Now the amplifier input looks ok:
Crosstalk / Mute signal
I’ve eliminated two of the three multiplexers in this design and was prepared to get quite a bit of cross-talk because of that. This is why I planned ahead and included a mute signal that lets me mute both the amplifier input and output.
As it turned out, there was not much of a crosstalk problem. Yes, the received signal does pick up some (around 100mV pp) of noise from the transmitted signal but it doesn’t do much harm.
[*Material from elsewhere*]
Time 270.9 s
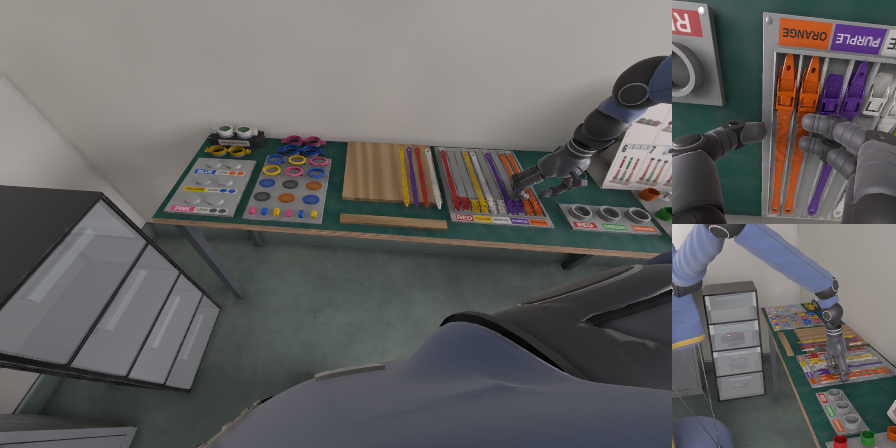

Most of the noise is high frequency spikes and they don’t make it trough the amplifier. Apart from that: We are never transmitting and receiving at the same time. Note that the screenshots above are with the mute signal disabled. So I probabely won’t use that mute functionality going forward. One singal less to worry about. And if I change my mind the circuit is still there.
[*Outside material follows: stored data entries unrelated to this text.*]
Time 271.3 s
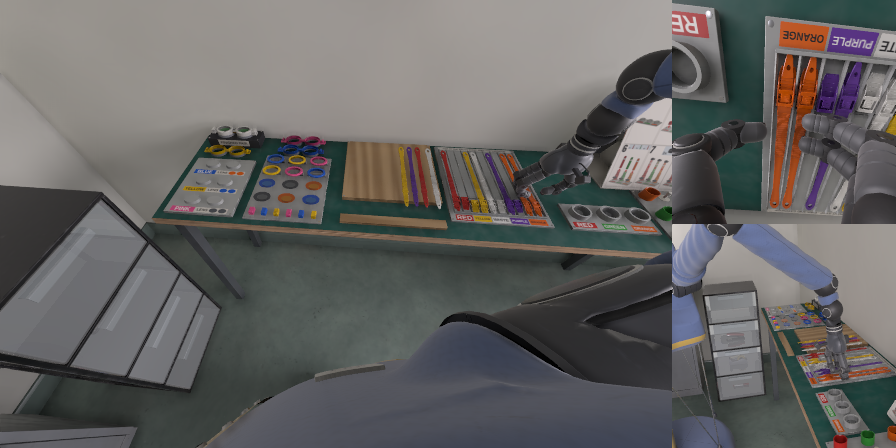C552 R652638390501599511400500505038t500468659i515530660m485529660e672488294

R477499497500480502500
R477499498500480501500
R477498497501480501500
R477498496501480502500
Temperature sensor / Voltage reference
Not much of a surprise here. I’ve measured the voltage reference output at 2.4989 volts, very close to the rated 2.5V and well within specs.
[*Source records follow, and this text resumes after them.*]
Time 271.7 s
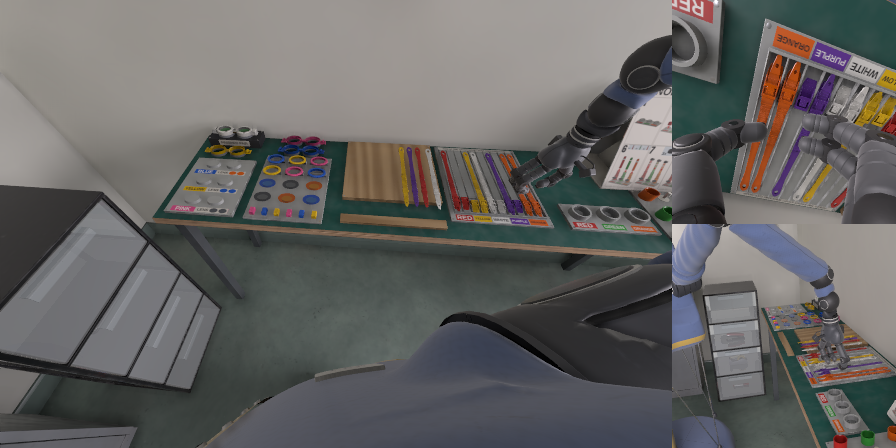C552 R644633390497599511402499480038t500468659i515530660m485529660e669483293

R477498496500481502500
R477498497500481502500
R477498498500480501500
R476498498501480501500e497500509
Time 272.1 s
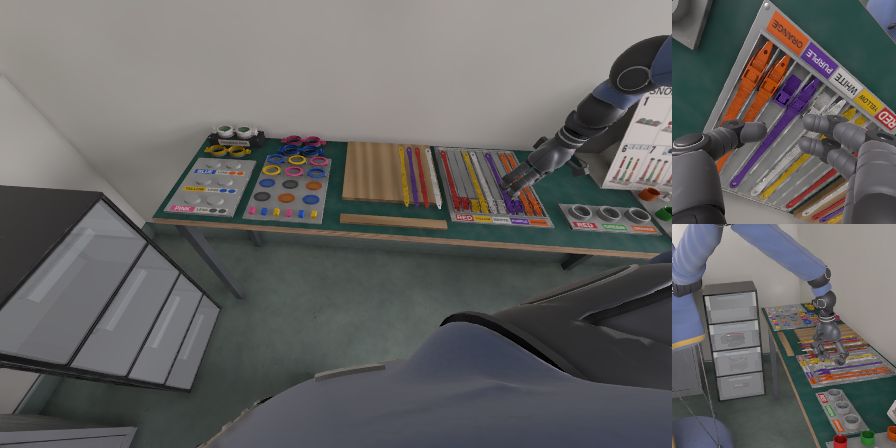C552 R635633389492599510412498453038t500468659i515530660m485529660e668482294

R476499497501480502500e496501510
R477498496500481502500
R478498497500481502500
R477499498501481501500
The temperature sensor also works like advertised. But It seems to be significantly (several degrees) warmer than ambient. I’ve used a thermocouple to measure the temperature of the sensor and the board around it and really found it to be several degrees warmer.
I have placed it a bit close to the LED which heats it up a bit. The orange LED I’ve used turned out to be very efficient so it was very bright with the 330 ohms resistor. I’ve changed that resistor to 1k now and the LED is still quite bright and only consumes a third of the power. But it didn’t help much as far as the temperature sensor is concerned.
Seems the heat is not mainly coming from the LED. Which brings us to the next topic.
I’ve measured the current (at 12V) the arduino was pulling at its DC plug. Since the Arduino is using a linear regulator, current should be independant of input voltage. Anything above 5V is just disposed as heat.
These are my results:
- Arduino + shield + display: 67.3mA
- Arduino + shield: 61.0mA
- Arduino only: 52.4mA
So the display is pulling 6.3mA and the shield another 8.6mA. Most of the current is used by the Arduino itself.
The power consumption of the shield makes sense: Every darlington pair is pulling 1mA, the LED uses about 3mA. Makes 7mA so far which leaves 1.6mA for everything else.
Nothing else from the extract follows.